The evidence base is stronger for the mechanisms of each individual peptide than it is for the commercially encountered CJC-1295 and Ipamorelin combination.

Neither compound should be assumed to reproduce the established clinical uses of approved growth-hormone therapies.


Frequently Asked Questions

Are CJC-1295 and Ipamorelin the same peptide?

No. CJC-1295 is a GHRH analogue, while Ipamorelin is a growth hormone secretagogue and ghrelin-receptor agonist.


Why are CJC-1295 and Ipamorelin combined?

They act through different receptors involved in growth-hormone secretion. The combination is researched to investigate how simultaneous activation of these pathways affects pituitary signalling and the GH/IGF-1 axis.


Is CJC-1295 a growth hormone?

No. It is a synthetic GHRH analogue that signals the pituitary gland to release endogenous growth hormone.


Is Ipamorelin a form of ghrelin?

No. Ipamorelin is synthetic, but it activates the same growth hormone secretagogue receptor associated with ghrelin signalling.

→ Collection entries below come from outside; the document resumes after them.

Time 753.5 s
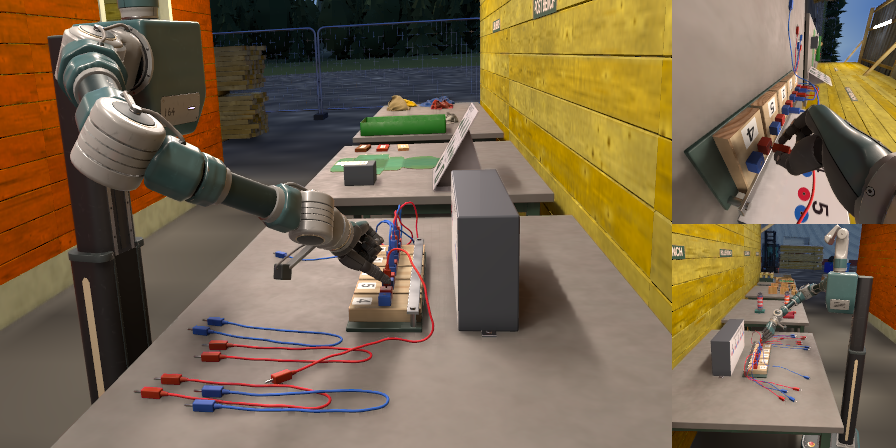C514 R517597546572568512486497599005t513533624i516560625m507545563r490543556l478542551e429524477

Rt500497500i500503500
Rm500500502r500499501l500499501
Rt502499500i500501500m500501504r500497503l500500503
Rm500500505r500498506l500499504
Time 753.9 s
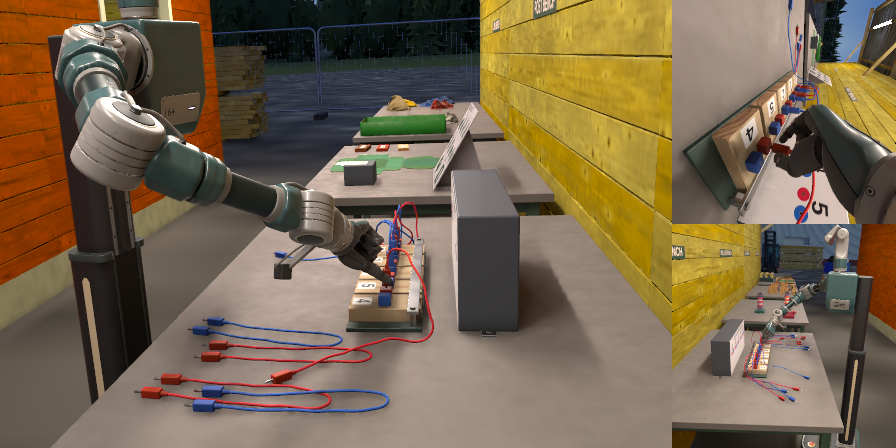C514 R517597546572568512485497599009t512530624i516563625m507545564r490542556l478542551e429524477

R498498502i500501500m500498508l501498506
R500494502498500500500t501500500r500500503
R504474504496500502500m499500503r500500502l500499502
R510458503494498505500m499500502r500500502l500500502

What does DAC mean in CJC-1295?

DAC stands for drug affinity complex. It enables CJC-1295 to bind to albumin, extending its duration of activity.


Is CJC-1295 without DAC identical to CJC-1295 with DAC?

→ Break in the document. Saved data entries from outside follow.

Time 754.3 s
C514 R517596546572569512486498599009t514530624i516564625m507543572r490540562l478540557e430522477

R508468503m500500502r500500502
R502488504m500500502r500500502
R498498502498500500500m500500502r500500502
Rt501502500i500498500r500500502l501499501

No. The terms are frequently used interchangeably by suppliers, but the original DAC-containing CJC-1295 has different pharmacokinetic characteristics from shorter-acting modified GRF 1-29 formulations.

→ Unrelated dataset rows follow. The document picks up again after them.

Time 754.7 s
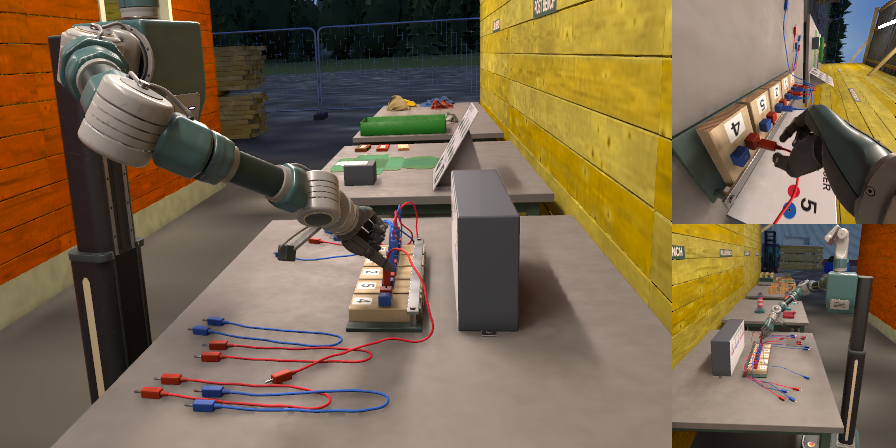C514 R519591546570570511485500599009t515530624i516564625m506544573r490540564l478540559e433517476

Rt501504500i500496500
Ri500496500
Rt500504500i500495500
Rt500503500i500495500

Does Ipamorelin increase cortisol?

An early experimental study reported that Ipamorelin displayed greater selectivity for growth-hormone release than some older secretagogues and did not produce comparable ACTH or cortisol responses in the models tested. That should not be interpreted as proof that it can never affect these hormones in humans.


Has the CJC-1295 and Ipamorelin combination been extensively studied in humans?

No. Human research exists for CJC-1295 and Ipamorelin individually, but strong clinical evidence specifically evaluating the combined formulation is limited.


Is CJC-1295 + Ipamorelin approved as a medicine?

The research combination is not an approved general treatment for increasing growth hormone, changing body composition or improving physical performance.


References

  1. Prolonged Stimulation of Growth Hormone and Insulin-Like Growth Factor I Secretion by CJC-1295, a Long-Acting Analog of Growth Hormone-Releasing Hormone, in Healthy Adults — Teichman SL, et al.
  2. Once-Daily Administration of CJC-1295, a Long-Acting Growth Hormone-Releasing Hormone Analogue, Normalizes Growth in Growth Hormone-Deficient Mice — Alba M, et al.
  3. Human Growth Hormone-Releasing Factor (hGRF)1-29-Albumin Bioconjugates Activate the GRF Receptor on the Anterior Pituitary in Rats: Identification of CJC-1295 as a Long-Lasting GRF Analogue — Jetté L, et al.
  4. Pulsatile Secretion of Growth Hormone Persists During Continuous Stimulation by CJC-1295, a Long-Acting GHRH Analogue — Ionescu M, et al.
  5. Ipamorelin, the First Selective Growth Hormone Secretagogue — Raun K, et al.
  6. Efficacy of Ipamorelin, a Novel Ghrelin Mimetic, in a Rodent Model of Postoperative Ileus — Venkova K, et al.
  7. Prospective, Randomized, Controlled, Proof-of-Concept Study of the Ghrelin Mimetic Ipamorelin for the Management of Postoperative Ileus in Bowel Resection Patients — Beck DE, et al.
  8. Ghrelin Is a Growth-Hormone-Releasing Acylated Peptide from Stomach — Kojima M, et al.